Please help me. I tried to use the code from the documentation but it is not working.
Why is this?

Thanks

Perhaps it depends on the different tpye of classes I use.

For building up my tokenizer I used the Tokenizer Pipeline Library. But this library as only the save method for saving a tokenizer.json file.

How can I convert my pipeline to the transformers.GPT2TokenizerFast librrary. I tried to use the json file but I did get the error that the vocab and merge files are missing.

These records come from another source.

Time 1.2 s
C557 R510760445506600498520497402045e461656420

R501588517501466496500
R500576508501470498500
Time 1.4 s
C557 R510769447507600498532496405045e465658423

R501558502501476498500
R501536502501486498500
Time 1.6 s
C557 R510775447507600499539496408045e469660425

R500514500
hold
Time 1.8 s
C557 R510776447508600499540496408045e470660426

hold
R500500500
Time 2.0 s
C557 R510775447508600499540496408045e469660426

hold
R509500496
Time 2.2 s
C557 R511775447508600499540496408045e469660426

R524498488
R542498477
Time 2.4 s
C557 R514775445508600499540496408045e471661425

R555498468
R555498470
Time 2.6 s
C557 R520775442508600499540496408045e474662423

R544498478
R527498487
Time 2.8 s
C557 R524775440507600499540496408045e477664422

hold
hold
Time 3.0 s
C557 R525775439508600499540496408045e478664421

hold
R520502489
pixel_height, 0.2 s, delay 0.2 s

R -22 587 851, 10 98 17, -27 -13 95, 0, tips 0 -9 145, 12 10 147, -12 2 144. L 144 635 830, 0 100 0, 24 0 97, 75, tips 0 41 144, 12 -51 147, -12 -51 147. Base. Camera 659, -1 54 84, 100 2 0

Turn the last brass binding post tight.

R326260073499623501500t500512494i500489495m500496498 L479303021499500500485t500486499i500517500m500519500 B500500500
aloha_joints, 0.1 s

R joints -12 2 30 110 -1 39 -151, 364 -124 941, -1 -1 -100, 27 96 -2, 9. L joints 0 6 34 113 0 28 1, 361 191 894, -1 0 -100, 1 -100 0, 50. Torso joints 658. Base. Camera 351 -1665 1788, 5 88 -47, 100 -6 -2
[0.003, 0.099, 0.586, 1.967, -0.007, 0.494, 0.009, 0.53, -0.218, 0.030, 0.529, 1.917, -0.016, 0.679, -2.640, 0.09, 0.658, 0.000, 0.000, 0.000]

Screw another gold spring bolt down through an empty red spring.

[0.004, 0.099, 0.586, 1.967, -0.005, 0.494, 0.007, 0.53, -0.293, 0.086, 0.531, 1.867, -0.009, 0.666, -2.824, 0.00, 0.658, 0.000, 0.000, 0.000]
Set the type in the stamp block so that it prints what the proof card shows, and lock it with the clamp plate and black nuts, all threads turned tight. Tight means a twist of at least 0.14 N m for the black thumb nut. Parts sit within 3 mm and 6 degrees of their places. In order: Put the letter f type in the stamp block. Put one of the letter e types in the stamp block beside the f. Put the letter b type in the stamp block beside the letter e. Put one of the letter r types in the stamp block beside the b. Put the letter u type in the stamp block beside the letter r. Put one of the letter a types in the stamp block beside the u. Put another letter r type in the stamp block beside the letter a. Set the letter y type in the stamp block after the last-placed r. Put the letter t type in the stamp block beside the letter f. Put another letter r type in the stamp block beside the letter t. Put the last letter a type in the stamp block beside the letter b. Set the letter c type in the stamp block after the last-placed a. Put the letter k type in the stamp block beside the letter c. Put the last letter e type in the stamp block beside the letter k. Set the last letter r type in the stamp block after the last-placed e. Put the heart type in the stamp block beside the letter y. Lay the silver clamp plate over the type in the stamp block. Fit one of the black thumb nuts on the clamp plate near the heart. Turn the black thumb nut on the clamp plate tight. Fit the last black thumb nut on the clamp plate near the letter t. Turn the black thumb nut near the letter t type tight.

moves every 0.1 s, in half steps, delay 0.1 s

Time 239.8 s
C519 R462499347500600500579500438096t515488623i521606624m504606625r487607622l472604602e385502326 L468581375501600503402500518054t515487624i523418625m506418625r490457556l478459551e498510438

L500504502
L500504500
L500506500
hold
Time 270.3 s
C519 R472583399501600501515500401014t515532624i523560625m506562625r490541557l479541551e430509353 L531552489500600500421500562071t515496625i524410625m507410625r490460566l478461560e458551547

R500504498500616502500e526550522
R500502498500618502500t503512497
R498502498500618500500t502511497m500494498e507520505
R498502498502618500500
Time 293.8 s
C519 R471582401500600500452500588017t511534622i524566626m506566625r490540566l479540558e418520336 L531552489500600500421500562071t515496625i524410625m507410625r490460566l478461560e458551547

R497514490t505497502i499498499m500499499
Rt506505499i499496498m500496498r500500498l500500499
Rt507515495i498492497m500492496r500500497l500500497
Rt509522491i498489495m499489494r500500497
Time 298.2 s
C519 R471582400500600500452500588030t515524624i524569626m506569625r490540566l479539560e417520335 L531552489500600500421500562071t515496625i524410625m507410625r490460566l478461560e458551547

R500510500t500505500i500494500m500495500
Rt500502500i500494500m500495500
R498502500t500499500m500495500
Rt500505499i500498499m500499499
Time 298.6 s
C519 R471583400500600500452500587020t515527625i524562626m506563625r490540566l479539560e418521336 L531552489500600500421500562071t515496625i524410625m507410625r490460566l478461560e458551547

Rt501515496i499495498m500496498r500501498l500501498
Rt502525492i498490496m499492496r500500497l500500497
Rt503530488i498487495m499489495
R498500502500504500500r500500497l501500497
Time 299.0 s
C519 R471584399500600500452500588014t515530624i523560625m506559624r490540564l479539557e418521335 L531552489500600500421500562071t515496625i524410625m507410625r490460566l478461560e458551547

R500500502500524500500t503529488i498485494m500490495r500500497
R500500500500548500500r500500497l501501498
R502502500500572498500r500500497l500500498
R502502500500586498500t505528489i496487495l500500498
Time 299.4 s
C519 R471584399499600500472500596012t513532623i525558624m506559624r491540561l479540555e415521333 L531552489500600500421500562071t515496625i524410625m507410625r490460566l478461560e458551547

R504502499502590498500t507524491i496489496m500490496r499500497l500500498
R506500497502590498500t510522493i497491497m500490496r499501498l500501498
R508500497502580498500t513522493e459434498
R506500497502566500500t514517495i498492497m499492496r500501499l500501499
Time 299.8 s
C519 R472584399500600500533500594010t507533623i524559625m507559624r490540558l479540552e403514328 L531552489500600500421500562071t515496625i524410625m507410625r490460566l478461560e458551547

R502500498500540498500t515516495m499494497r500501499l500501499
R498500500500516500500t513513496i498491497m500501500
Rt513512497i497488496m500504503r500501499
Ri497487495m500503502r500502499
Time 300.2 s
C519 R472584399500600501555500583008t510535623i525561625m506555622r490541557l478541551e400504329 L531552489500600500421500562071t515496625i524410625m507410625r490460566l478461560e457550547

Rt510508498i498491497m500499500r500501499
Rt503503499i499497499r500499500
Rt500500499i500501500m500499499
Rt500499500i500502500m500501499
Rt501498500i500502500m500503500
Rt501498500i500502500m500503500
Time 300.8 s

How are these both libraries connected?

Please help. Thanks.

I’m not sure, but is the following code the right code to transfer from the pipeline Tokenizer Class to the the transformer GPT2TokenizerFast class?

# After training the tokenizer 
tokenizer.save("gpt2-xl-de/tokenizer_BPE.json")
tokenizer.model.save("gpt2-xl-de/")
# The above code saves the vocab and merge files
# Create GPT2TokenizerFast
from transformers import GPT2TokenizerFast
wrapped_tokenizer = GPT2TokenizerFast(tokenizer_file="gpt2-xl-de/tokenizer_BPE.json", vocab_file="gpt2-xl-de/vocab.json", merges_file="gpt2-xl-de/merges.txt", add_prefix_space=False)

It works for the tokenizer. But still, I cannot push it to the hub. Through the fact that GPT2TokenizerFast has no push_to_hub method.

Please help to get some more understanding how these both worlds (tokenizer library and transforrmer library) are connected to each other and how to push to hub.